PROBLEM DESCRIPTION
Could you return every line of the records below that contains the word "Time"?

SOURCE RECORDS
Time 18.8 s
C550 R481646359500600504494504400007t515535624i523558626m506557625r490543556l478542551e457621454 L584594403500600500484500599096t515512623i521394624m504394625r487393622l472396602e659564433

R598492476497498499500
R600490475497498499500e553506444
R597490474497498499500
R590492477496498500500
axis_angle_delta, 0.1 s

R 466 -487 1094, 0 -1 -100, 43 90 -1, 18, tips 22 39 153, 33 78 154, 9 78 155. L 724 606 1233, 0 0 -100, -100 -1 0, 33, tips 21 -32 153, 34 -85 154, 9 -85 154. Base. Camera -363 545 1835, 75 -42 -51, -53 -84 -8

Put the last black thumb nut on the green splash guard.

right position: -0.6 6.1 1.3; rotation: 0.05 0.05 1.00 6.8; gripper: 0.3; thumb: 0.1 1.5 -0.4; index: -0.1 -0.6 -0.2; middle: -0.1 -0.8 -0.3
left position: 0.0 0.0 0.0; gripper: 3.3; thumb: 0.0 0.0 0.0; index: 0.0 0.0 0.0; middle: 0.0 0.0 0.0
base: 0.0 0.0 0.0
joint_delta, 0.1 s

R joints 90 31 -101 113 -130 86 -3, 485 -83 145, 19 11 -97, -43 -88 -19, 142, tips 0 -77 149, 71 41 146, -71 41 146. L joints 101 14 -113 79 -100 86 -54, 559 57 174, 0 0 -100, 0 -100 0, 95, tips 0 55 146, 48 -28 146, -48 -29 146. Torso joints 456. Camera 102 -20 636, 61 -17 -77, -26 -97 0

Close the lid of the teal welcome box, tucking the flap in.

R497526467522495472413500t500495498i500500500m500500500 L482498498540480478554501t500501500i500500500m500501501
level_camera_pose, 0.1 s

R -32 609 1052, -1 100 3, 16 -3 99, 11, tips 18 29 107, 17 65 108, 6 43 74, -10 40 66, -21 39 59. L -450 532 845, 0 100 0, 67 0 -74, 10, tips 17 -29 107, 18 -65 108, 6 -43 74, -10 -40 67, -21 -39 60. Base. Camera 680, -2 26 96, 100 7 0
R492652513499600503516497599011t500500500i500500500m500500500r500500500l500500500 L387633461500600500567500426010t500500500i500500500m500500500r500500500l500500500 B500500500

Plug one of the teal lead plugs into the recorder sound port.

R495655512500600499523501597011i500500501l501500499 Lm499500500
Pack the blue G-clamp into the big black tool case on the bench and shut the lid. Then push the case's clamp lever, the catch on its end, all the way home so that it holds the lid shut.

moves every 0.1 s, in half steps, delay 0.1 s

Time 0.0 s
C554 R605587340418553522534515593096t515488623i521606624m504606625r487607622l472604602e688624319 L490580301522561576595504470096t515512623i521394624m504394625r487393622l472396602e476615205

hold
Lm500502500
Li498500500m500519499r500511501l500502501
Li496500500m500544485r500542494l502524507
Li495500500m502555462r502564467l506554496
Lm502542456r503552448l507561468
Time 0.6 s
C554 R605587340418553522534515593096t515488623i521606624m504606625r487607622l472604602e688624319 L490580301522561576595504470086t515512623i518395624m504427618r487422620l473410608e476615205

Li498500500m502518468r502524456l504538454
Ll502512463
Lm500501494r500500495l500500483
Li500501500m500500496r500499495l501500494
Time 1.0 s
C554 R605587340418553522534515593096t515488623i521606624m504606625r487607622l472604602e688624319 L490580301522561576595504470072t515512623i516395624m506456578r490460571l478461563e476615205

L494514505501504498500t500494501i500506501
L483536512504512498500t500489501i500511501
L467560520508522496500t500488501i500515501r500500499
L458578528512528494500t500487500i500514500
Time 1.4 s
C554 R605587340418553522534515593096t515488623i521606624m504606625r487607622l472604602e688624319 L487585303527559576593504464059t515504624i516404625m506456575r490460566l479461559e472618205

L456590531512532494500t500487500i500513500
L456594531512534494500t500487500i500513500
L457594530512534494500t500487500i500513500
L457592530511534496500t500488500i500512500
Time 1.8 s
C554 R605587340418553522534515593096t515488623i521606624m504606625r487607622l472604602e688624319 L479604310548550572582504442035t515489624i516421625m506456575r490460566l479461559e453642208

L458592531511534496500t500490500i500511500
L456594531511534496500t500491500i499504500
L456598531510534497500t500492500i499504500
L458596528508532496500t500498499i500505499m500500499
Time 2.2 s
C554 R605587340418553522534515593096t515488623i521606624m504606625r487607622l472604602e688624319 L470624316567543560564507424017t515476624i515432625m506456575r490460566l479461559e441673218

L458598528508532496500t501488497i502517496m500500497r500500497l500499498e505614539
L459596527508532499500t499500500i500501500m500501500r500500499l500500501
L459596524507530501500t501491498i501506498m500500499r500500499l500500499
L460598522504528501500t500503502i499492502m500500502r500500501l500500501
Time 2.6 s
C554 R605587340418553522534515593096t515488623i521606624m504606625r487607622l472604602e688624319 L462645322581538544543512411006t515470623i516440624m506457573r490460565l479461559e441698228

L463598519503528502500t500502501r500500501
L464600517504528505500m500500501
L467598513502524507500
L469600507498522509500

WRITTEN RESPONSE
Time 18.8 s
Time 0.0 s
Time 0.6 s
Time 1.0 s
Time 1.4 s
Time 1.8 s
Time 2.2 s
Time 2.6 s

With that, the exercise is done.